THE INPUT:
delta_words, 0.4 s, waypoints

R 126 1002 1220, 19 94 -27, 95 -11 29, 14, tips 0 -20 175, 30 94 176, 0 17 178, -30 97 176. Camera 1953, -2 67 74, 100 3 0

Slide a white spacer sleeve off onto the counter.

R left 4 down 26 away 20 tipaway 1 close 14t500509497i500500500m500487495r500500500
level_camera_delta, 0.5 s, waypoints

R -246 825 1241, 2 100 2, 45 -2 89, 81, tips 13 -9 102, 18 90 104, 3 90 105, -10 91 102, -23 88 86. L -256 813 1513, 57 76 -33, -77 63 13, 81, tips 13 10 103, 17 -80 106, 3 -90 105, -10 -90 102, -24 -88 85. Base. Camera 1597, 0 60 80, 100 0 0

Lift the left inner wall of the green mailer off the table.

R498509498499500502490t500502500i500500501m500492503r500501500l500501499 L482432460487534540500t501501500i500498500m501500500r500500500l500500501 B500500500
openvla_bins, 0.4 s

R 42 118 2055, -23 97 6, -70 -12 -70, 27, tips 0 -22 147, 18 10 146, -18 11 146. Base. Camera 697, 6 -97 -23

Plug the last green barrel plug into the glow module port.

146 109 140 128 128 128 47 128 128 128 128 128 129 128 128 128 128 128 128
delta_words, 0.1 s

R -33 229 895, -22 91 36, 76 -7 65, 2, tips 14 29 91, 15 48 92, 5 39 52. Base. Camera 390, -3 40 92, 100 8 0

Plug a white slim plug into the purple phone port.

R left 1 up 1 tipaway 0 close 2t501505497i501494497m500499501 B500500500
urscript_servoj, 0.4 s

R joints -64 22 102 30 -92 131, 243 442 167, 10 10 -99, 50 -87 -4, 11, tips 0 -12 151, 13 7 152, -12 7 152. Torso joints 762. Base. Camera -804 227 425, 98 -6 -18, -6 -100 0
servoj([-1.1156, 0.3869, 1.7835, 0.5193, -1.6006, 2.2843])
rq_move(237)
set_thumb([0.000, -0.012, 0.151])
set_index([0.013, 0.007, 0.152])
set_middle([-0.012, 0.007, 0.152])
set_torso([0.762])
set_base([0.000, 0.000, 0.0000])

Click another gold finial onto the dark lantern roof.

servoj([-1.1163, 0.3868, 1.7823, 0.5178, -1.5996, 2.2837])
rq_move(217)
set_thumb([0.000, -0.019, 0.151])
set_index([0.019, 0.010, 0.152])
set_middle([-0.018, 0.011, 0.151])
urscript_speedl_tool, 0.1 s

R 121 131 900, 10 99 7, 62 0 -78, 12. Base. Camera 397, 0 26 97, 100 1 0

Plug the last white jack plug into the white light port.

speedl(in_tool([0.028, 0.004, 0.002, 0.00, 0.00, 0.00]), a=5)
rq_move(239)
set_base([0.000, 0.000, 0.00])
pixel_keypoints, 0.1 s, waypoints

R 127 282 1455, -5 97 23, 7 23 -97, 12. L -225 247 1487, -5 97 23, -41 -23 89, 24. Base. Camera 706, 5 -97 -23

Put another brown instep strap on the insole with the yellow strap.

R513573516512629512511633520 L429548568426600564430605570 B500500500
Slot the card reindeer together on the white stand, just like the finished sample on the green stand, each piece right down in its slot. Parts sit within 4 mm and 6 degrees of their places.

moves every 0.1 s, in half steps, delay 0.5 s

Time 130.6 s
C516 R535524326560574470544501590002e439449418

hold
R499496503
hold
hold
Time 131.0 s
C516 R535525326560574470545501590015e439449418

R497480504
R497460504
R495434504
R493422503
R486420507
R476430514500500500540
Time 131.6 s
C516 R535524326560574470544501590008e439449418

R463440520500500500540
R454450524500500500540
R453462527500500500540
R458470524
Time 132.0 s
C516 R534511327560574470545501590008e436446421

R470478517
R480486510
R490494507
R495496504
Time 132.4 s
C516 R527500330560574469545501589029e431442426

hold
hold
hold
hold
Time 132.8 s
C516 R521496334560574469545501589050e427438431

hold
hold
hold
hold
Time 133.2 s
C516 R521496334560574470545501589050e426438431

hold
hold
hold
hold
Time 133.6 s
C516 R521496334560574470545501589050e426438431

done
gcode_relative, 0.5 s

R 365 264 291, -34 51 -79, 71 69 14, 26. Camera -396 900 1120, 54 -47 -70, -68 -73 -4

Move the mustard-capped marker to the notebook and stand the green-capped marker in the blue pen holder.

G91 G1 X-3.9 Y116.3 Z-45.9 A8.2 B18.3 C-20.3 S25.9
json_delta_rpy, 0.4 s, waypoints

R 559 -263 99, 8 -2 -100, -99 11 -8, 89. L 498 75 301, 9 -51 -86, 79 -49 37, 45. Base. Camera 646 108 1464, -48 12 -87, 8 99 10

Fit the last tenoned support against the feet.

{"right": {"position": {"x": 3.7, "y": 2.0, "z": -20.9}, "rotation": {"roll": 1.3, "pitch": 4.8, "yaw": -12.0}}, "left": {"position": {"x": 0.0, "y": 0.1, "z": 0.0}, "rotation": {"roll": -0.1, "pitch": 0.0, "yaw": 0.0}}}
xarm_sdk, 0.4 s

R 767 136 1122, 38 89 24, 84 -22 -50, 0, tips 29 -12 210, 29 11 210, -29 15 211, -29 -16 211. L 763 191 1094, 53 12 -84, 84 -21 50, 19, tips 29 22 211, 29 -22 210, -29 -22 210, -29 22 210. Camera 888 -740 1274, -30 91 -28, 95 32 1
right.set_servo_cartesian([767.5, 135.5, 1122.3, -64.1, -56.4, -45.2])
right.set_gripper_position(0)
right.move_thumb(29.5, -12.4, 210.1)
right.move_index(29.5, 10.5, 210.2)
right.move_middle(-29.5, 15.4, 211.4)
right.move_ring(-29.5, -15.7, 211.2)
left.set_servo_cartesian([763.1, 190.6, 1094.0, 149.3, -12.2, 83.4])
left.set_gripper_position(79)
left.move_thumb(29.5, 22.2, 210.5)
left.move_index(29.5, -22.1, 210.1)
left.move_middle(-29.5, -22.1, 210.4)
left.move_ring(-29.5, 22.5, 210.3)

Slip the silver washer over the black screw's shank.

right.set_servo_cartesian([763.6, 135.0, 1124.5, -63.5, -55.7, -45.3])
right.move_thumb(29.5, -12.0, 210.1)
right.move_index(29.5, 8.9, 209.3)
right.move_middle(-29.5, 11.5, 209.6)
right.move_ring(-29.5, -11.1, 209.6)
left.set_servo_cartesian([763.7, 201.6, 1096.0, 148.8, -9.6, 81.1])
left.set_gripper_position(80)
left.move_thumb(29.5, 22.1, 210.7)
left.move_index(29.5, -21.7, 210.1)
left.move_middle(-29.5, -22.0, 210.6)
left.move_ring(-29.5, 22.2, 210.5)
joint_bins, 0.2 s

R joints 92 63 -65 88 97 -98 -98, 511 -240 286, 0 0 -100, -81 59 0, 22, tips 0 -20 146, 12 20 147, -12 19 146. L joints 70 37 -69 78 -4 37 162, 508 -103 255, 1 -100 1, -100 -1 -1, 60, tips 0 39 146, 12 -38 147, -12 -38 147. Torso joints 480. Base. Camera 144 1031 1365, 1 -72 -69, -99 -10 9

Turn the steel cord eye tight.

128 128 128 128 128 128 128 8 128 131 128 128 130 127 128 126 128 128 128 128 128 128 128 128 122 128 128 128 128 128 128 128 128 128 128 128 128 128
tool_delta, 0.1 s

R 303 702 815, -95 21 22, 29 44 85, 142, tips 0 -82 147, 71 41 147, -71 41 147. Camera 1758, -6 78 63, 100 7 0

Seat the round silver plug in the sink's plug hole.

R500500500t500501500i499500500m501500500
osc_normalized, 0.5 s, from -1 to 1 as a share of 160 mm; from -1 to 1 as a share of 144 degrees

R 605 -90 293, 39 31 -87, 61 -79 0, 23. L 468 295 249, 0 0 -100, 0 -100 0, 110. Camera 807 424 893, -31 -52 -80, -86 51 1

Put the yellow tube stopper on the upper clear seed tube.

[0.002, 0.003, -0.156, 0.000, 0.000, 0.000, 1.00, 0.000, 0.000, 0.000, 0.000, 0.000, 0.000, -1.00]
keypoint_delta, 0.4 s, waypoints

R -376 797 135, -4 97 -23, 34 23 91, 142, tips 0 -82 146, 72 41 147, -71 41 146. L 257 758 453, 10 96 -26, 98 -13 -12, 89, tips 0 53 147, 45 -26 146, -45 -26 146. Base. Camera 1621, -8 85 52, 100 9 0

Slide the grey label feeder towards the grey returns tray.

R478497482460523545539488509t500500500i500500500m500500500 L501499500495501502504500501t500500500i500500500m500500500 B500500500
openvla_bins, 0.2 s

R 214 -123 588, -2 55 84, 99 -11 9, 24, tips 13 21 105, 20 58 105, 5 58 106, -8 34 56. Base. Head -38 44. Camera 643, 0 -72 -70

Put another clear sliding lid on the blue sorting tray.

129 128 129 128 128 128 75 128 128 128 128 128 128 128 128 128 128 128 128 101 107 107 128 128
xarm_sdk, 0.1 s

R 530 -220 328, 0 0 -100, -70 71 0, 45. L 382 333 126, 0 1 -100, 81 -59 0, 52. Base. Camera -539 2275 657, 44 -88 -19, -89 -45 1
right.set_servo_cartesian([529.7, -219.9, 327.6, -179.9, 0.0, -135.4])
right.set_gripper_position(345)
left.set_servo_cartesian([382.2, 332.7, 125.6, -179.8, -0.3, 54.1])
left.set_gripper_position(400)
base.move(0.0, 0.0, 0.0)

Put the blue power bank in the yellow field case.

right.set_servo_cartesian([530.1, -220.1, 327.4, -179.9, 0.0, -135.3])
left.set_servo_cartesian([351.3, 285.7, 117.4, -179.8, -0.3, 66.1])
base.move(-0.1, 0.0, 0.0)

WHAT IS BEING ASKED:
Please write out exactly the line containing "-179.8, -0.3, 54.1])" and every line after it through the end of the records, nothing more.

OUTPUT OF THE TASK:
left.set_servo_cartesian([382.2, 332.7, 125.6, -179.8, -0.3, 54.1])
left.set_gripper_position(400)
base.move(0.0, 0.0, 0.0)

Put the blue power bank in the yellow field case.

right.set_servo_cartesian([530.1, -220.1, 327.4, -179.9, 0.0, -135.3])
left.set_servo_cartesian([351.3, 285.7, 117.4, -179.8, -0.3, 66.1])
base.move(-0.1, 0.0, 0.0)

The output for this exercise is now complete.